Leo didn't expect to learn about love from his beloved Uncle Edwin. He doesn't expect the secrets he learns and he certainly did not expect to feel those stirrings of love himself with his uncle's gardener. The trouble is he's left with a choice to make - the life and job that he has worked so hard for, or to risk it all for the possibility of love. How do you know the difference between love and just sex? Is it worth taking the risk for?

I loved watching Leo and Tris and see how their relationship develops, but I have to admit Edwin was also a very key character and possibly my favourite. In learning his story I have to admit my heart ached a little. Not just for a man who is dying, but for a man who lived his life without the option of choosing the life he wanted. There was such a truth in this story, of the then and now, of society forcing people to make choices it has no right to, of making judgements based on nothing but a love they deem incorrect. I'm not going down that road as it will make my blood boil. 

What Jay Northcote does beautifully is draw the attention to then and now and how much things have changed. It doesn't make the now right, it doesn't make it better that things were worse before, but it does help Leo realise that he has a true chance at happiness, a chance that many, many before him would have given anything to have.

I'm making this sound quite political, and it really isn't, it is just a lesson Edwin teaches Leo, one we could all learn from - don't throw away those opportunities because of fear.
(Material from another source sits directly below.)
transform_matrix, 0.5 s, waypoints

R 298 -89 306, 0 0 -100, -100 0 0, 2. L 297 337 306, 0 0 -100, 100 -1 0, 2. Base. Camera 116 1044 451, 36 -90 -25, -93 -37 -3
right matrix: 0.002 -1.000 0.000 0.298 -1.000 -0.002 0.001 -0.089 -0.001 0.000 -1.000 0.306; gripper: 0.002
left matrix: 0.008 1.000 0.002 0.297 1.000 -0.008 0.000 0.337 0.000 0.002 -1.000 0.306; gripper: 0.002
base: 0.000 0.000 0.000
Remember to live.

A really, really enjoyable story.

On the beach they crunched along the shingle to the edge of the rocks, then turned to look out over the sea. It was almost completely dark now, and the moon was rising, casting streaks of bright silver on the oil-black water.
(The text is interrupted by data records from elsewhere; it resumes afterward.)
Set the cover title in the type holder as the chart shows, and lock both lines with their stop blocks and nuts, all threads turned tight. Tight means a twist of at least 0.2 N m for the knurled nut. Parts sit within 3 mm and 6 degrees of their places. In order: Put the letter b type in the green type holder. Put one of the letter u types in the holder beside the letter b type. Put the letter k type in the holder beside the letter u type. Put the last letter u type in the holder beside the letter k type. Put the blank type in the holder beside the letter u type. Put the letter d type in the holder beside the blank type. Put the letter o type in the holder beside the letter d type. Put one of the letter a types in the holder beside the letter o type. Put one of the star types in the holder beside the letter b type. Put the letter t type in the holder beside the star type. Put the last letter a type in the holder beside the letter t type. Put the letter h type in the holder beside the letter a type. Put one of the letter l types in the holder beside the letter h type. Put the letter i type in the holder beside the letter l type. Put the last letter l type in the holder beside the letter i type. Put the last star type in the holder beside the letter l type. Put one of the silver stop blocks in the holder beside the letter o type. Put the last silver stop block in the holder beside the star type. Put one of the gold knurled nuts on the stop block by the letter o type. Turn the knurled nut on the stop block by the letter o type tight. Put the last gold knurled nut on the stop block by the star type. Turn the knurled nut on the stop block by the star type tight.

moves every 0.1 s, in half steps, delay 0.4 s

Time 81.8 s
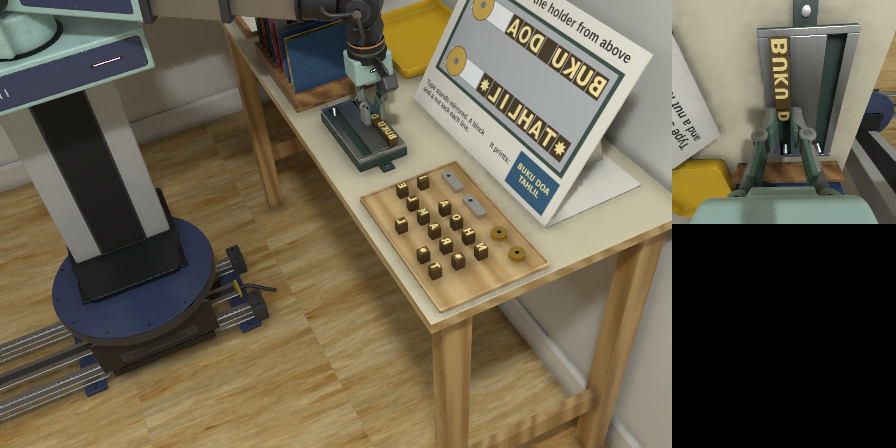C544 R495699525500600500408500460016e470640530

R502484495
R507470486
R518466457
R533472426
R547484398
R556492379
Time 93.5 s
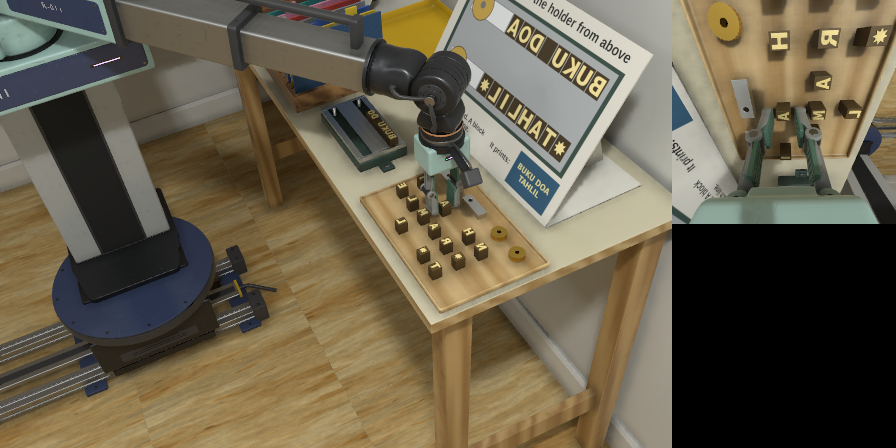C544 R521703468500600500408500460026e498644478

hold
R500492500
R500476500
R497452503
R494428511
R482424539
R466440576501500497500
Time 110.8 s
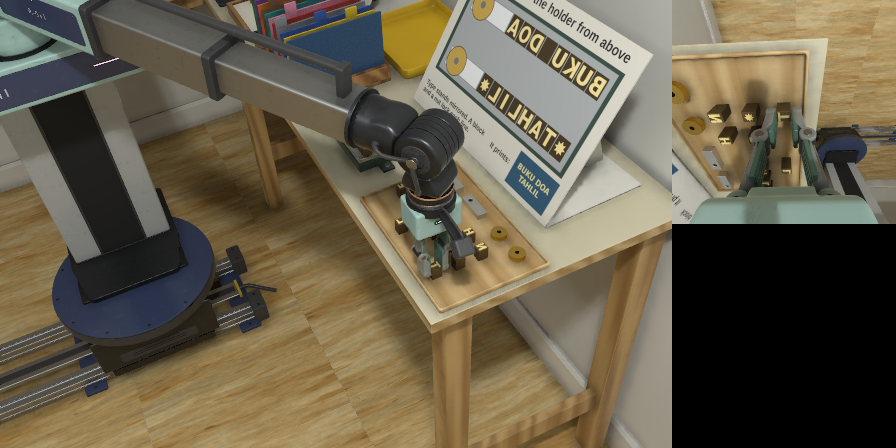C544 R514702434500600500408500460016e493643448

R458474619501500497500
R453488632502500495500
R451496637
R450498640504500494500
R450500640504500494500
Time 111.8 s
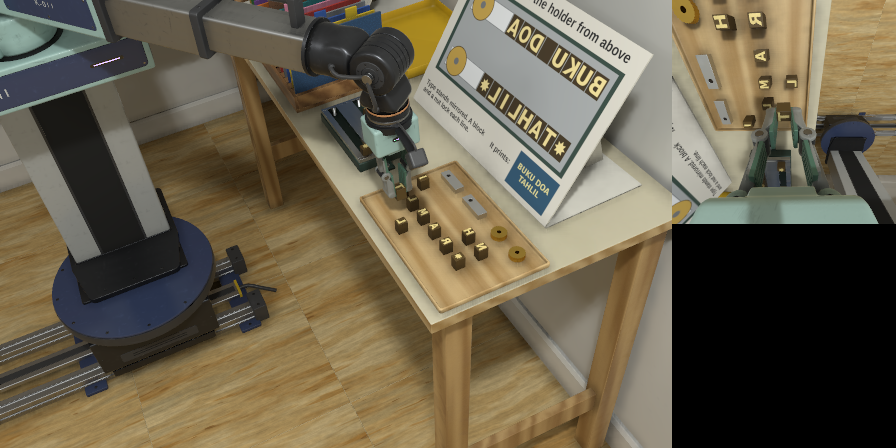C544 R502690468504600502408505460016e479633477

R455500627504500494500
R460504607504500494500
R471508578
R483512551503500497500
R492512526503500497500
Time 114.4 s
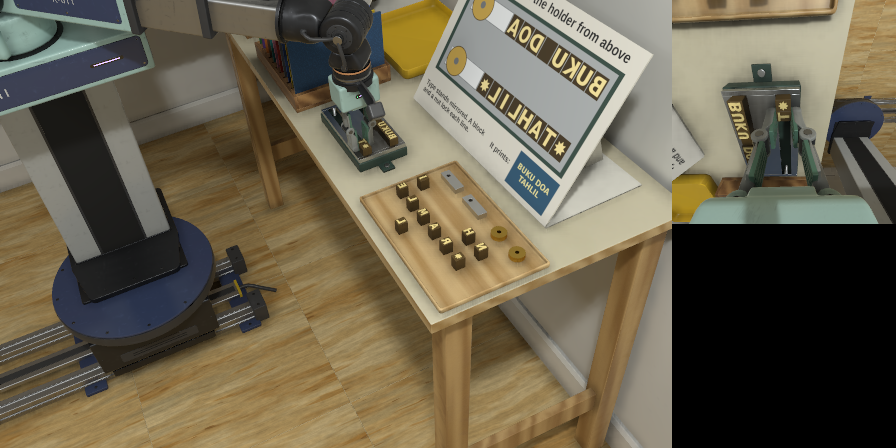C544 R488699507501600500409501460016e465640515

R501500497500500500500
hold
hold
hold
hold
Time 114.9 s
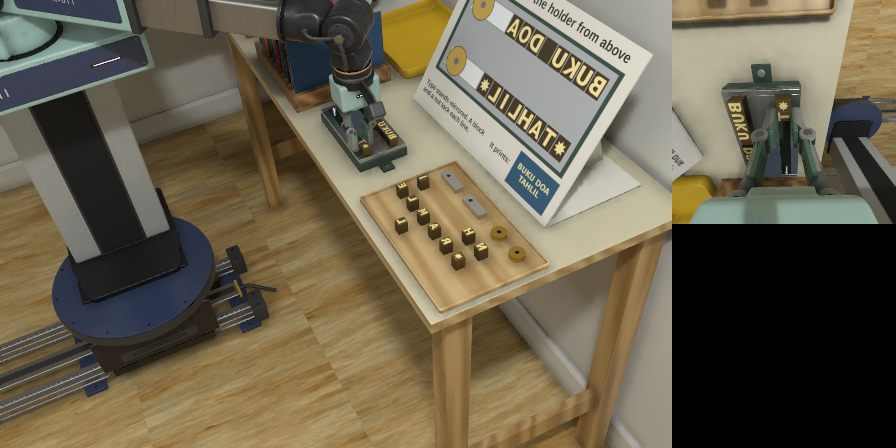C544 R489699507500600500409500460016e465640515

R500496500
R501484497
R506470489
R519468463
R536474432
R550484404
They stood in silence, watching and listening to the crash of the waves. Leo’s heart felt suddenly too large for his chest. He was overwhelmed by the beauty of the place, a place that had barely changed since his childhood. The sea came and went with the tides, the sands shifted, but the rocks were constant. Yet here Leo was, an adult now rather than a boy, and his uncle reduced to an echo of the man Leo remembered—physically, at least. Unexpected tears prickled the backs of Leo’s eyes as a rush of emotion so strong that it made him draw in a sharp breath assaulted him. He swallowed hard, forcing the feelings back down.
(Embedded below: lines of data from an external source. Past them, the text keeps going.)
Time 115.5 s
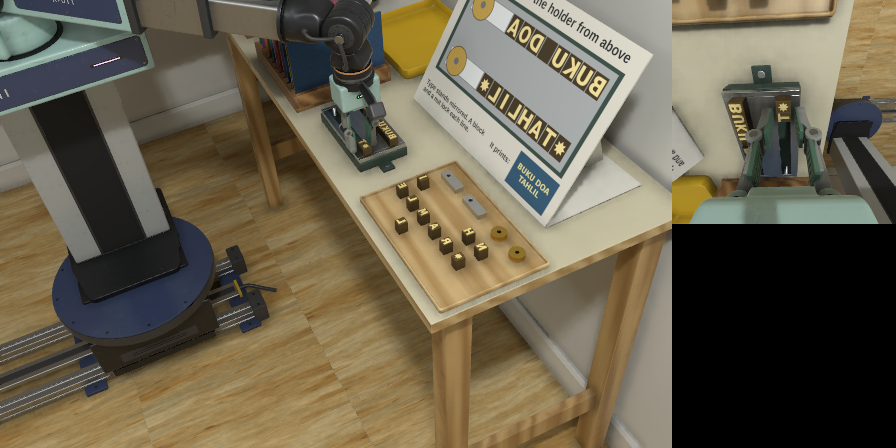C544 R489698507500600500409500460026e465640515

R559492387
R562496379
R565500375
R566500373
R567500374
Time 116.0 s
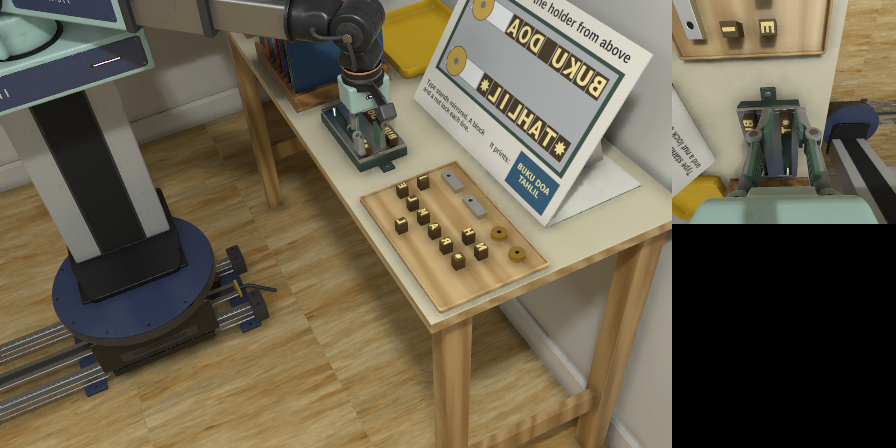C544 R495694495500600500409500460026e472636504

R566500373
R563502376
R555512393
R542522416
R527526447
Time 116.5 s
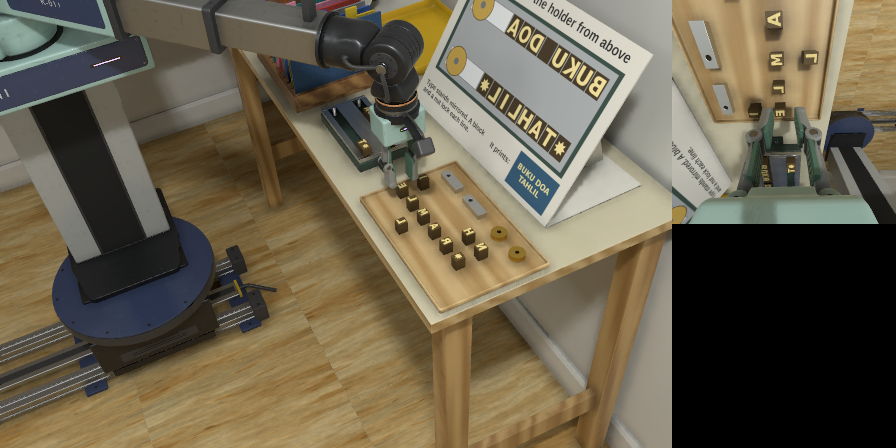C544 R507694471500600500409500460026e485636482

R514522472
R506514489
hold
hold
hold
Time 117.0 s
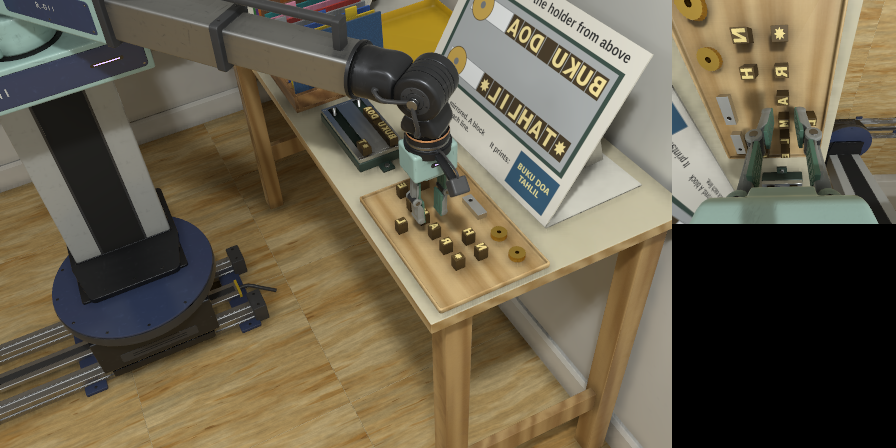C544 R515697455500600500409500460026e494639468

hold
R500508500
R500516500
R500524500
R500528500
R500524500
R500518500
Out of his peripheral vision, he saw Tris turn towards him, but Leo carried on gazing out at the gentle, rolling movement of the sea. Tris shifted his feet in the sand, bringing him closer. The warm skin of his arm brushed Leo’s, and Leo ached for more contact. He needed human warmth and touch to chase away the cold emptiness in his heart.It’s time to seize the day—if it’s not already too late.

Title: Passing Through
Author: Jay Northcote
Genre: contemporary m/m romance
Length: 43,000 words approx
Release date: Friday 20th Feb 2015
Publisher: Jay Northcote

Author Bio:
Jay lives just outside Bristol in the West of England, with her husband, two children, and two cats.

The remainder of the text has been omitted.